Wightman Sean C, Kim Anthony W, Proia Laurie A, Faber L Penfield, Gattuso Paolo, Warren William H, Liptay Michael J
Division of Thoracic Surgery, Rush University Medical Center, Chicago, Illinois 60612, USA.
Ann Thorac Surg. 2009 Oct;88(4):1352-4. doi: 10.1016/j.athoracsur.2009.02.087.

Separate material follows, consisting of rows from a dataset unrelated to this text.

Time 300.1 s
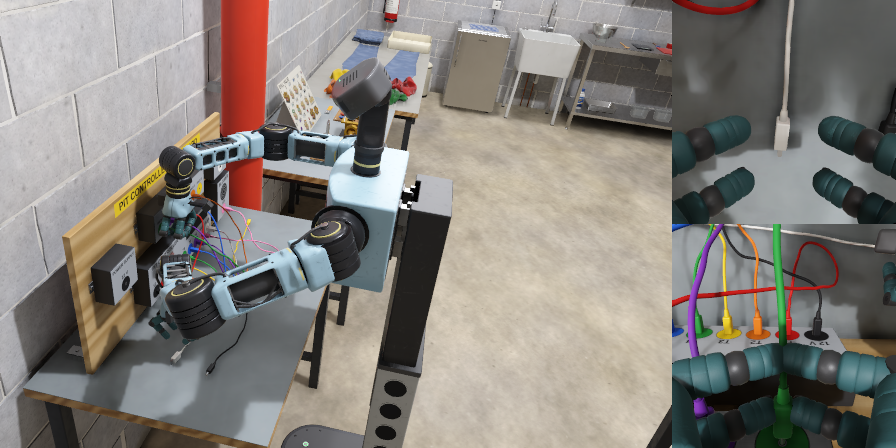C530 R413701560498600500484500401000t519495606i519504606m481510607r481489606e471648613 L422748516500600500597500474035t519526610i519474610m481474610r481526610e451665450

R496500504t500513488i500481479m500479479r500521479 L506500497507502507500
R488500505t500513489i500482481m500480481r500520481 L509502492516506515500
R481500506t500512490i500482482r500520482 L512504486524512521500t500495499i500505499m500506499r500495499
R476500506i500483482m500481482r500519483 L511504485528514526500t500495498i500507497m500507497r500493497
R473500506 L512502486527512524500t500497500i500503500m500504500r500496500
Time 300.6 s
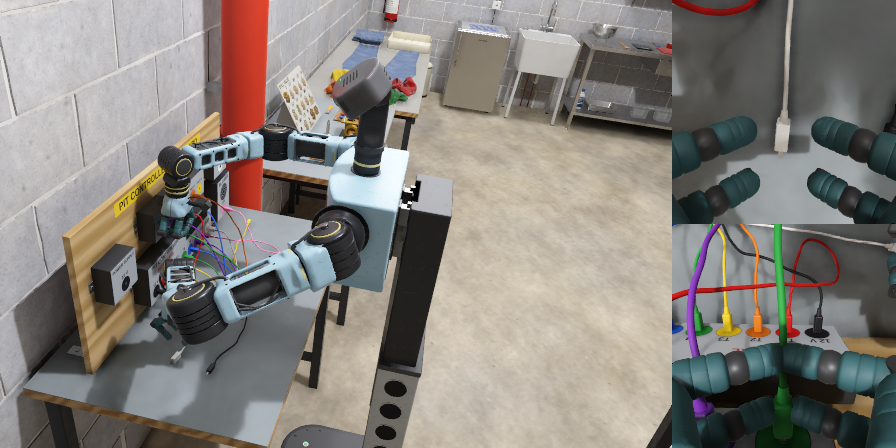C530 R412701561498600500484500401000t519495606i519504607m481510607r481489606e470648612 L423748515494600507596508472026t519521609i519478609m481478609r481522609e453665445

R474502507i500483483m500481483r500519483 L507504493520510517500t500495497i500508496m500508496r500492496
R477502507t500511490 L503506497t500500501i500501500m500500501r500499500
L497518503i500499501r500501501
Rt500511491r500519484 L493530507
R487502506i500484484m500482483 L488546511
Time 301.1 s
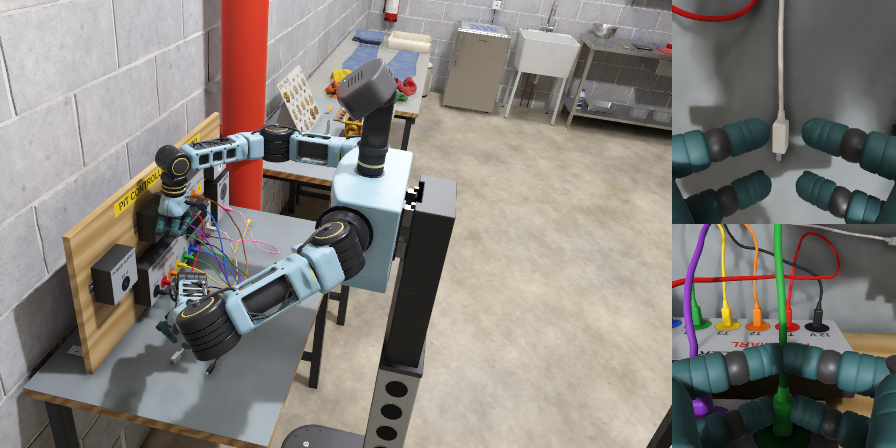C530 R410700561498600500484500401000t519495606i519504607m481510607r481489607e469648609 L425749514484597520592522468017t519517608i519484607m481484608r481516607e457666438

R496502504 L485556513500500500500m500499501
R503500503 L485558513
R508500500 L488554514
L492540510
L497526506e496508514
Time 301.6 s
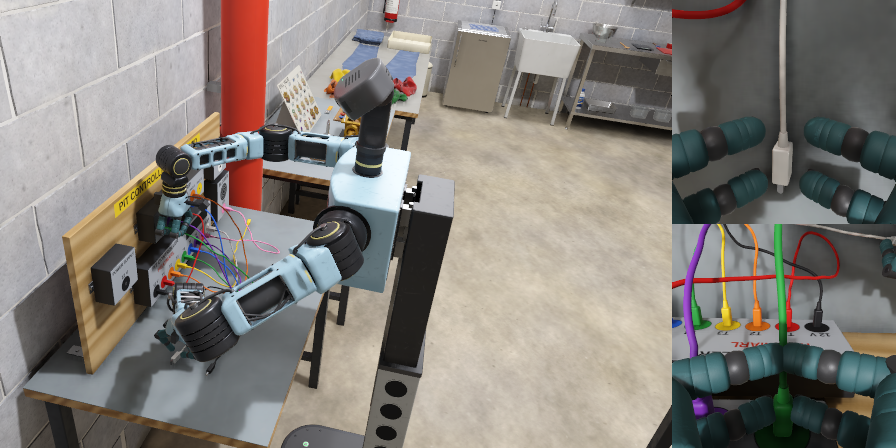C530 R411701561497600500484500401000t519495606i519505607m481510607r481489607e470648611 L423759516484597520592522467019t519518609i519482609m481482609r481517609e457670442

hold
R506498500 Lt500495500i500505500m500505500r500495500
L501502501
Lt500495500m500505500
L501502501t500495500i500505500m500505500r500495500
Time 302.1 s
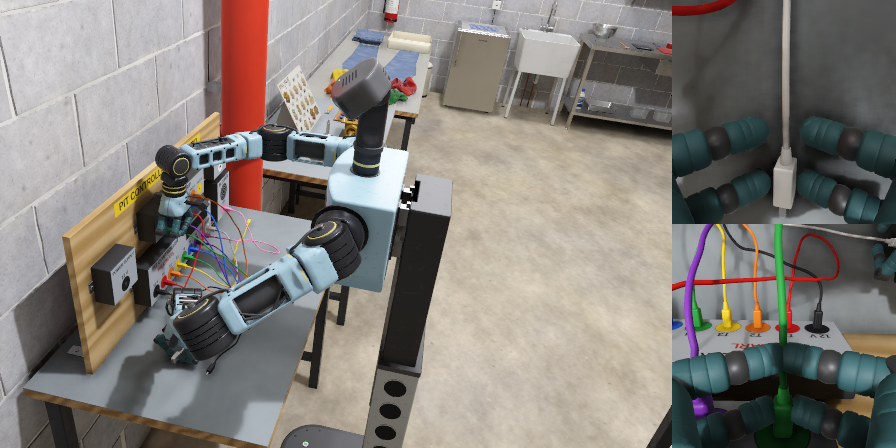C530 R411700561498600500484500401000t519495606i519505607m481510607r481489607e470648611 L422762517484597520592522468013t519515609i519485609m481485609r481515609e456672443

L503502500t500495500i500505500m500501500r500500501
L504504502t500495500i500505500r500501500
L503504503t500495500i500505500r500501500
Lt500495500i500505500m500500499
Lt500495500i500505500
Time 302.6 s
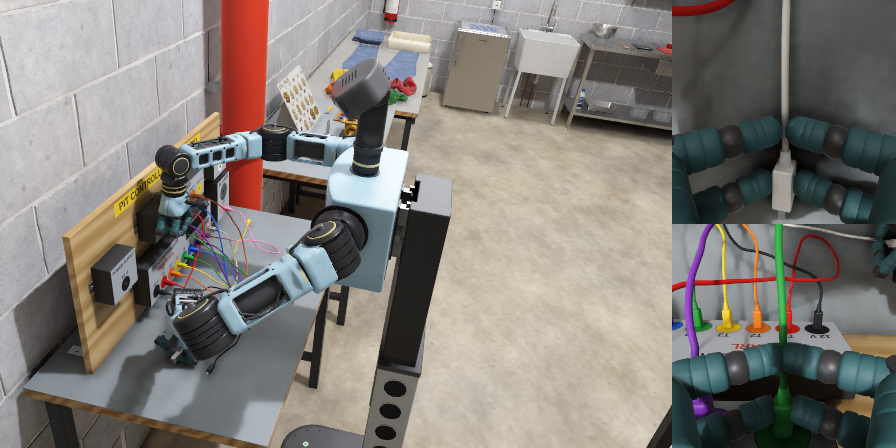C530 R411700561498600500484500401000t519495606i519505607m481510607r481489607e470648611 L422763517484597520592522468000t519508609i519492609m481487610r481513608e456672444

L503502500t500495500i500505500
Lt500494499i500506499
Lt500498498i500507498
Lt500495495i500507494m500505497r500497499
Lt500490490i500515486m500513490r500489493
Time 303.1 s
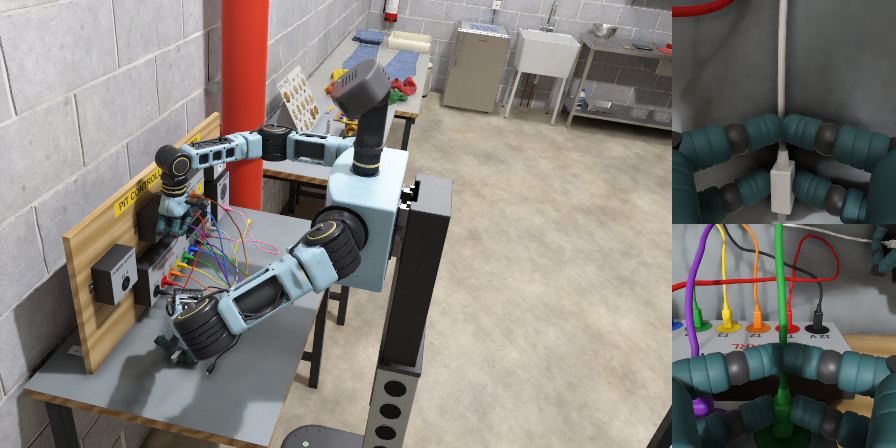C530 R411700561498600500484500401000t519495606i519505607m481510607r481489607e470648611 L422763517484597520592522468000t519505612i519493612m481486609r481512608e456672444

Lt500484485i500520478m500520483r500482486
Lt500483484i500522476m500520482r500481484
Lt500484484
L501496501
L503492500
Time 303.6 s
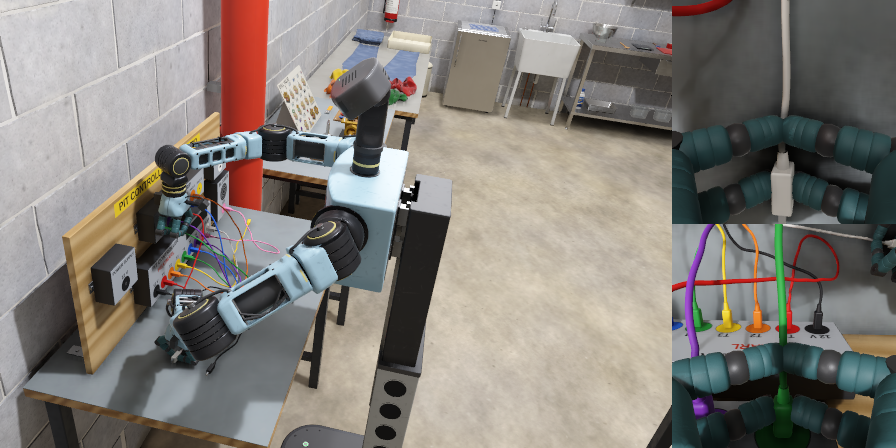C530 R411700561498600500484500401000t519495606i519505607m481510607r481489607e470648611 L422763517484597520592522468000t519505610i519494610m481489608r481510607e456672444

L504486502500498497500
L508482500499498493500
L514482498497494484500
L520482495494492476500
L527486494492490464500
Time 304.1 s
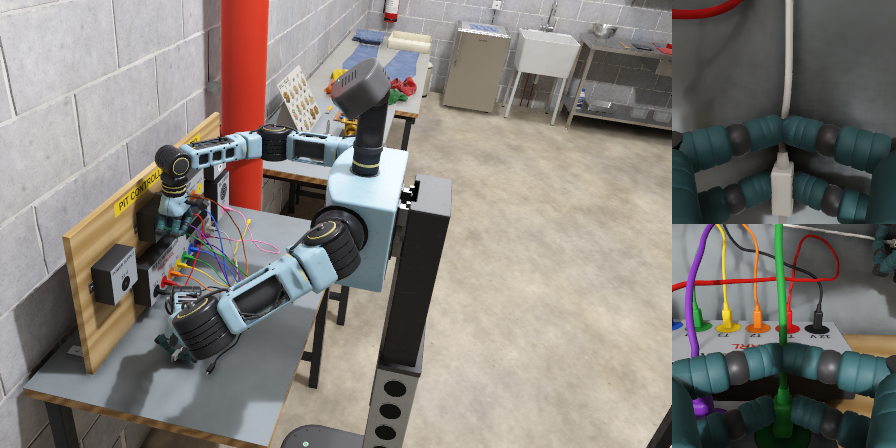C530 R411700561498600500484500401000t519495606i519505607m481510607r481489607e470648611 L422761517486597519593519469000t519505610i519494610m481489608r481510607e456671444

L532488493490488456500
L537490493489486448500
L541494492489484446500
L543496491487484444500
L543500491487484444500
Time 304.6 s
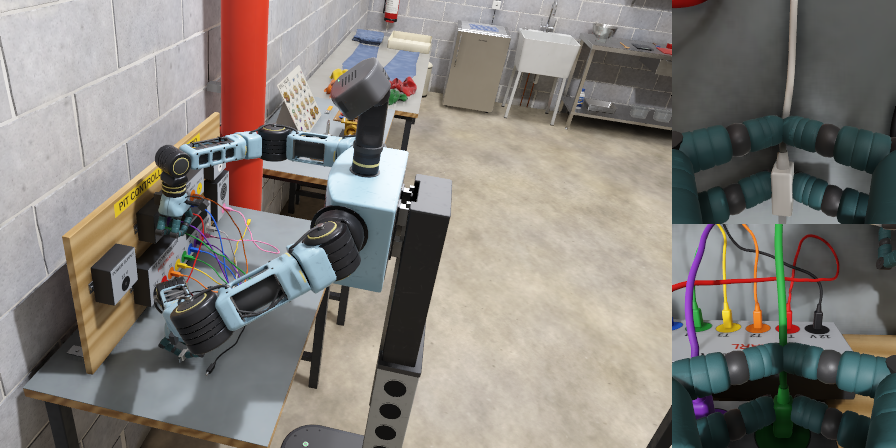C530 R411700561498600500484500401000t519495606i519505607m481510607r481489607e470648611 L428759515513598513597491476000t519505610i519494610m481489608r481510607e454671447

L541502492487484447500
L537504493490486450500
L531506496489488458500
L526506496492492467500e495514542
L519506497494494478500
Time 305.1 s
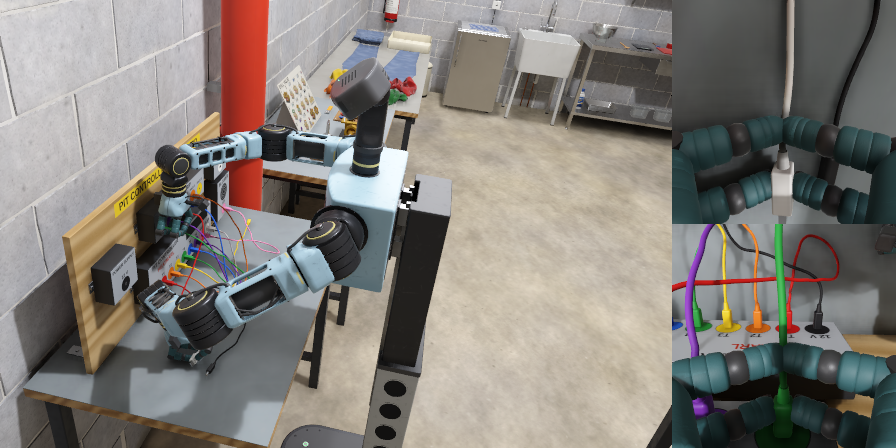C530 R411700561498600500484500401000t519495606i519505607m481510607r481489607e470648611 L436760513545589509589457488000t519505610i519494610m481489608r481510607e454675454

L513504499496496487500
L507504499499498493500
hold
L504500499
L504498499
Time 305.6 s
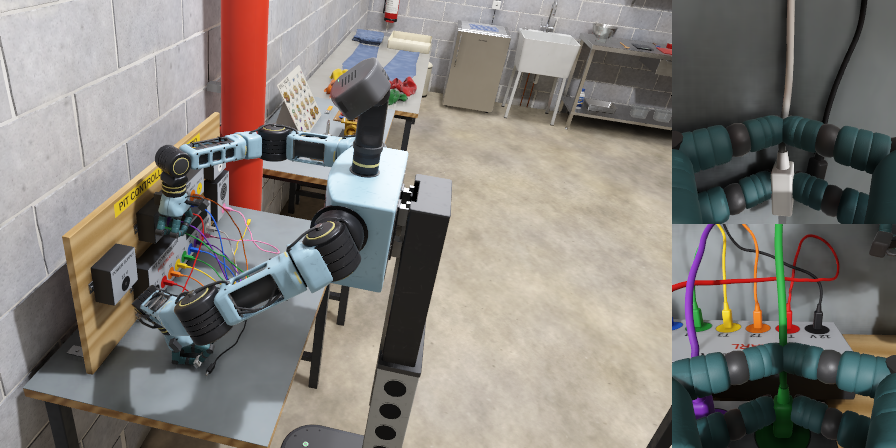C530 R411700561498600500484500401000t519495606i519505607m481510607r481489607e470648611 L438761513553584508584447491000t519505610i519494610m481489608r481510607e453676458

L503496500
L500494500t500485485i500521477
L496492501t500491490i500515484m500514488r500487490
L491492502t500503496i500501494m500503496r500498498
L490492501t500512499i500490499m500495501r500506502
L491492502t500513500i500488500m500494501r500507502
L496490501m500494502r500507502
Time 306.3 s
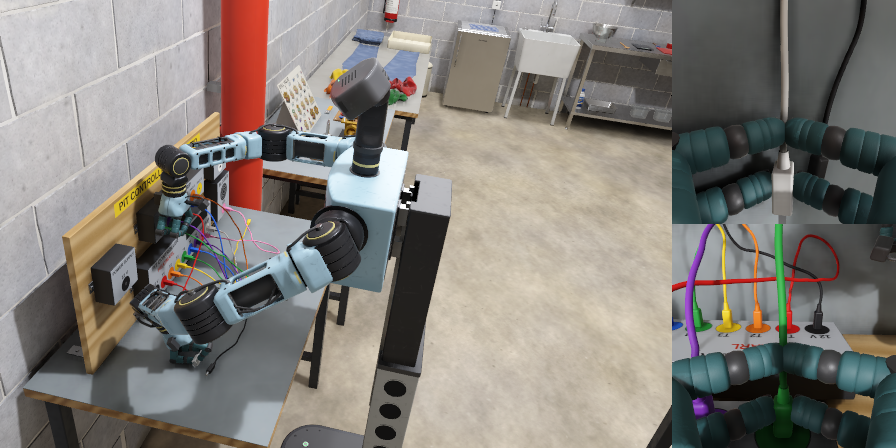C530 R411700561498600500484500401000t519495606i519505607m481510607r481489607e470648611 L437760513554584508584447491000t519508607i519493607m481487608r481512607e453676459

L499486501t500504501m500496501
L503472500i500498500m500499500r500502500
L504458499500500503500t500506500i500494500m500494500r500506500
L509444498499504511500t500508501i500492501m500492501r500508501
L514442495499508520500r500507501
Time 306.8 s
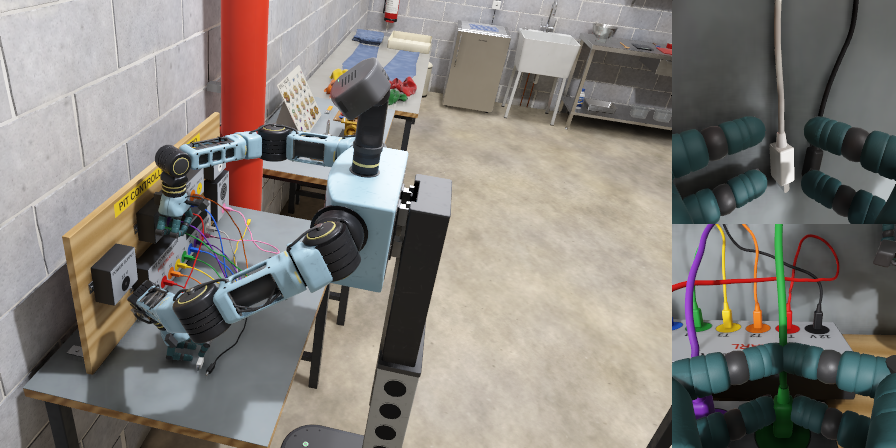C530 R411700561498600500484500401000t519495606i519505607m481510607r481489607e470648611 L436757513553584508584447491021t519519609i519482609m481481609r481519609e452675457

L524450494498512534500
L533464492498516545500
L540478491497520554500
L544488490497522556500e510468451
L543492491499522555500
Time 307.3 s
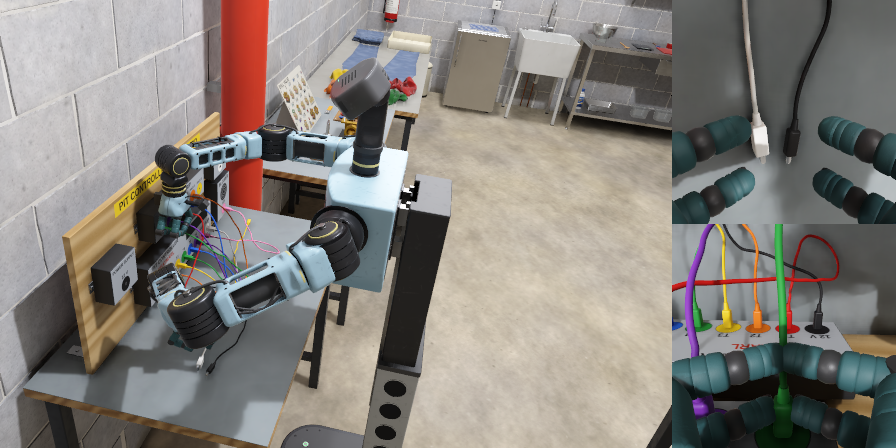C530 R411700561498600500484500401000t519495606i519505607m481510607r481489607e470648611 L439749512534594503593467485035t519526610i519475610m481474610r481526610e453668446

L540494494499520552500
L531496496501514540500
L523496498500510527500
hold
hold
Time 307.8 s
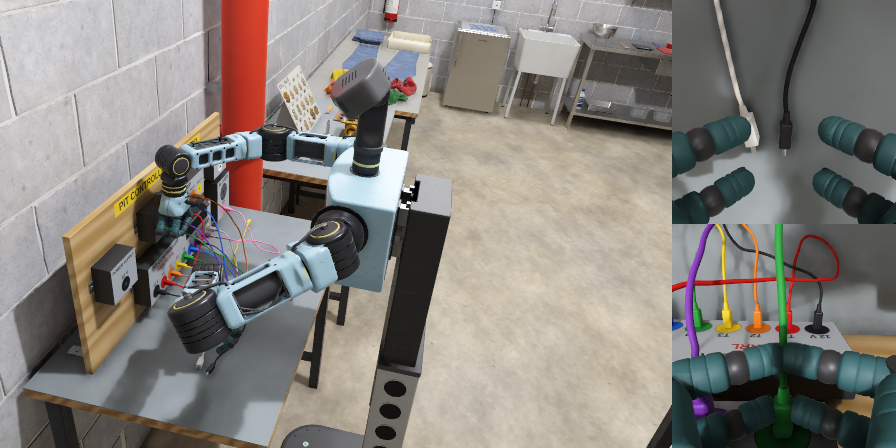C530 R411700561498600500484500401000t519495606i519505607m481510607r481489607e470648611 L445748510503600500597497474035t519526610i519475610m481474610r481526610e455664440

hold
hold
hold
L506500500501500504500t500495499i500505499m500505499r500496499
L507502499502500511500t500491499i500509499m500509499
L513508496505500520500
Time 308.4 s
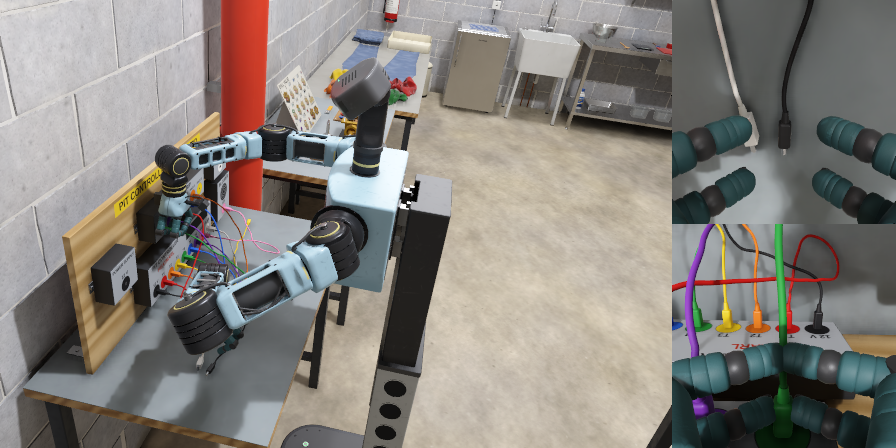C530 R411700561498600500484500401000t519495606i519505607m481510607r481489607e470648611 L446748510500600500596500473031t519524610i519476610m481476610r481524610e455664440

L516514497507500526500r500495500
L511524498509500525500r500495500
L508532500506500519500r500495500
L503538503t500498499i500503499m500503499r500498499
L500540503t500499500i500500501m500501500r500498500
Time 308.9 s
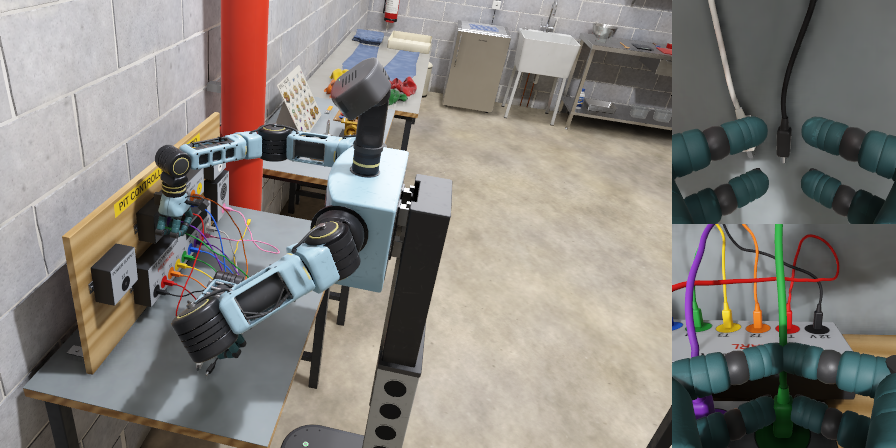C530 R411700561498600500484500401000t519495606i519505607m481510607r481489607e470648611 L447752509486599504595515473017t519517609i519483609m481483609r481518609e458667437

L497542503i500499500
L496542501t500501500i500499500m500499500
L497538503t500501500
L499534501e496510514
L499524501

Fibrosing mediastinitis due to Aspergillus is rare, particularly in the immunocompetent host. Fibrosing mediastinitis due to Aspergillus species in the immunocompetent patient can be indolent and may be treated with antifungal therapy rather than surgery. We present a 78-year-old nonsmoking, nondiabetic woman with chronic fibrosing mediastinitis due to Aspergillus. Multiple attempts at securing a tissue diagnosis were inconclusive. Ultimately, Aspergillus infection was diagnosed by a video-assisted thoracoscopic surgical biopsy. The patient was started on oral voriconazole, and she remains clinically stable with radiographic improvement. A prolonged, perhaps lifelong, course of antifungal therapy is planned.
曲霉菌引起的纵隔纤维化较为罕见,在免疫功能正常的宿主中尤其如此。免疫功能正常的患者由曲霉菌引起的纵隔纤维化可能进展缓慢,可采用抗真菌治疗而非手术治疗。我们报告了一名78岁不吸烟、无糖尿病的女性,患有曲霉菌引起的慢性纵隔纤维化。多次尝试获取组织诊断均未得出明确结论。最终,通过电视辅助胸腔镜手术活检诊断为曲霉菌感染。患者开始口服伏立康唑,目前临床症状稳定,影像学表现有所改善。计划进行长期(可能是终身)的抗真菌治疗。